Though the legs could function, the regeneration was far from complete. While the limb that appeared had clear features, the growth stopped abruptly before the frog’s hind digits would otherwise appear. And, importantly, not all the treated frogs responded to the same extent, indicating that the approach is unlikely to be a one-size-fits-all treatment. But for a first pass, Levin says, the amount of regeneration achieved was “really striking.”
“If the person grew a limb like the frogs did, no one would say it was perfect,” says Jessica Whited, a regenerative biologist at Harvard University’s Brigham Regenerative Medicine Center who frequently collaborates with Levin’s lab, but was not involved in the newest finding. “But it’s important to demonstrate something that would be better than what grows naturally.”
Levin and his team are currently tinkering with their cocktail of apparatus-administered drugs, as well as with the duration for which the device is worn after amputation. With just a few additions and adjustments, he says, the preliminary results are already looking good.
“To rebuild any structure, you need to give the cells some signal about what they’re rebuilding,” Levin explains. “And progesterone [alone] gives an incomplete message.”
The rest of this message, Whited adds, will involve a lot of fine-tuning. When limbs grow (and regrow) naturally, they rely on a suite of complex anatomical signals that both drive the production of new tissue and bone and tell it when and where to stop. But the domino effect likely still applies: The key will be finding the right recipe of chemicals to jumpstart the process, then sit back and let nature take its course.
“This isn’t ready for human trials… but it’s also not science fiction,” Levin says of the device. “I don’t think humans are barred from regeneration in any fundamental way.”

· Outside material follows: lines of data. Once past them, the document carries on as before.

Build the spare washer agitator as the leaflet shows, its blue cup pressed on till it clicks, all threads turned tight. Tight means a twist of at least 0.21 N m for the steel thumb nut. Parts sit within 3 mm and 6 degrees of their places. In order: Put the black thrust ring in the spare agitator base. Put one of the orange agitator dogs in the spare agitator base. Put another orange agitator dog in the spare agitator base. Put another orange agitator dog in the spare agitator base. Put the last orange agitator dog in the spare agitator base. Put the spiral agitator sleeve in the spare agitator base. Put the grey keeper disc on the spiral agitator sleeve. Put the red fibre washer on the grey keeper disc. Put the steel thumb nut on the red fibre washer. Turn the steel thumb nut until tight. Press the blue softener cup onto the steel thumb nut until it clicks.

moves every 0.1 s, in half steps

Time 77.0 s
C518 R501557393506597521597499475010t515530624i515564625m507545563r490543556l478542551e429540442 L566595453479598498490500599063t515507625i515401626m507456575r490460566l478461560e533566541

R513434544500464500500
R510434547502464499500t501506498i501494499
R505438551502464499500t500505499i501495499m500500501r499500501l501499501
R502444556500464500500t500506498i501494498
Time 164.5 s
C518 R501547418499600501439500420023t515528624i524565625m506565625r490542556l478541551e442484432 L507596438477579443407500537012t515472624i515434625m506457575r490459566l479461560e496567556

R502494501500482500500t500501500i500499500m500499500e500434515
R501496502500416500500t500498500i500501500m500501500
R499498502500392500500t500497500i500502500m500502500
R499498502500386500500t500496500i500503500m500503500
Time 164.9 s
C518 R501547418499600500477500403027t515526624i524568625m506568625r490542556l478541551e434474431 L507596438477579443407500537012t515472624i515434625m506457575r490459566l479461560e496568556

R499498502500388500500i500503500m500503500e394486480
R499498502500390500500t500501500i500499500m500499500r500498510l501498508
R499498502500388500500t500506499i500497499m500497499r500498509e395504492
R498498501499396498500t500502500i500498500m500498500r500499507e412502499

We’re not exactly a hop, skip, and a jump away from regenerating limbs in people—even partial ones. Though frogs and humans share quite a few genes and basic anatomical structures, Barker explains, we’re still fundamentally very different creatures. But, even if the packaging varies from species to species, the basic toolkit of regeneration might translate across even fairly far-flung species. There are even mammals that naturally regenerate: Deer regularly regrow their antlers well into adulthood—a process that, not-so-coincidentally, is also driven by sex hormones.
Even as technology advances, it’s unclear if humans will ever regenerate as slickly as salamanders. But maybe these able-bodied amphibians are inching us just a bit closer: One small leap for a frog may someday mean one giant step for humankind.